So it seems like we got to have peace first or at least, you know, some kind of atmosphere of normalcy to be able to roll back any of the other major encroachments and centralizations, you know, against the previous way of doing things that we put up with so far.
Like, for example, the Department of Homeland Security and all of that stuff.
This is where, you know, a lot of the paleo-conservative and the paleo-conservative paleo-libertarian alliance was born, right?
Is that you had guys like Pat Buchanan, they were part of the Reagan Revolution, right?
Like they actually believed, hey, we got to defeat the Soviet Union.
And to be fair, I think at that time, it's pretty easy for us to look back now and say, oh, well, the Soviet Union, we never, we never destroyed the planet, so it's fine.
But no, I mean, it was it was a bunch of evil countries doing evil things.
Communism is deeply evil.
And honestly, we kind of owe the world to defeat it after, you know,
allying with it in World War II to defeat what we thought was a more dangerous enemy, perhaps, at the time.
But ultimately, we have a level of responsibility for the existence of these regimes.
But that said, once the Cold War was over, what are we doing?
Right?
Like, that's the question.
Okay, I was with you, neocons, to the point where we have.
had to defeat the Soviet Union, but now that's done.
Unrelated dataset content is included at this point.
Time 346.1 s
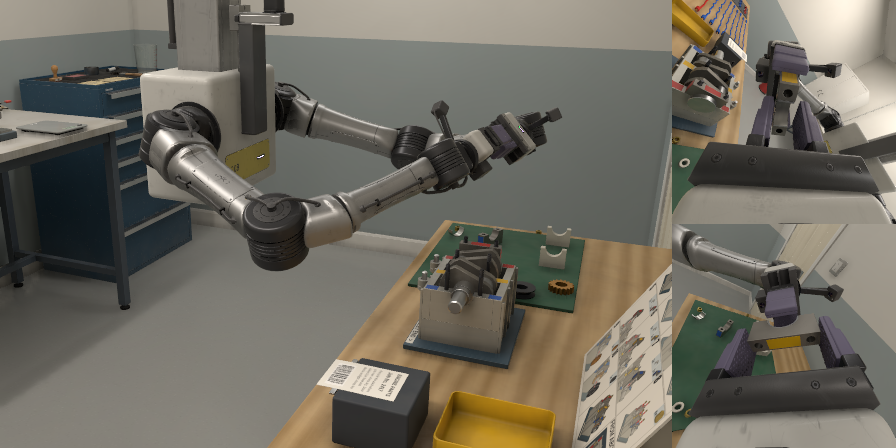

So what are we doing now? Like, why do we still
have to go to war on a consistent basis? Why does, you know, why do all these departments need
infinite funding? Why are we always finding a reason to make sure we're producing weapons and
going to war? It becomes clear that that may have been a good excuse at the time, but you needed
to figure out how to shut this off. And of course, that's always the hardest part of any government
program. And back to, you know, the point of Republican governance. Ironically, Leo Strauss made
this point in his thoughts on Machiavelli that you can't have a republic that is imperial and
expected to last very long, that imperial republics, by their definition, have a shortened life cycle
because they're going to need to basically, you know, bring in large amounts of foreigners in order
to boost their tax base and increase their scale and boost the ranks of their military,
they're going to have to be in perpetual conflict in order to justify the standing army and
the payment and everything else. And so Leo Strauss often considered the father of neo-conservatism
pointed out that Machiavelli found this to be an untenable situation for Republican governance.
And that's basically the point of my book is that we just don't, we're not a republic anymore.
And we haven't been for a very long time. And we can't be a Republican until we take
on certain understandings of the limitations of that government form, and one of them is
scale.
It's not just centralization of power, though, that comes with it, but we simply cannot operate
this large of a political entity and expect to receive real feedback between the rulers and
the ruled.
I'm not someone who believes in popular sovereignty.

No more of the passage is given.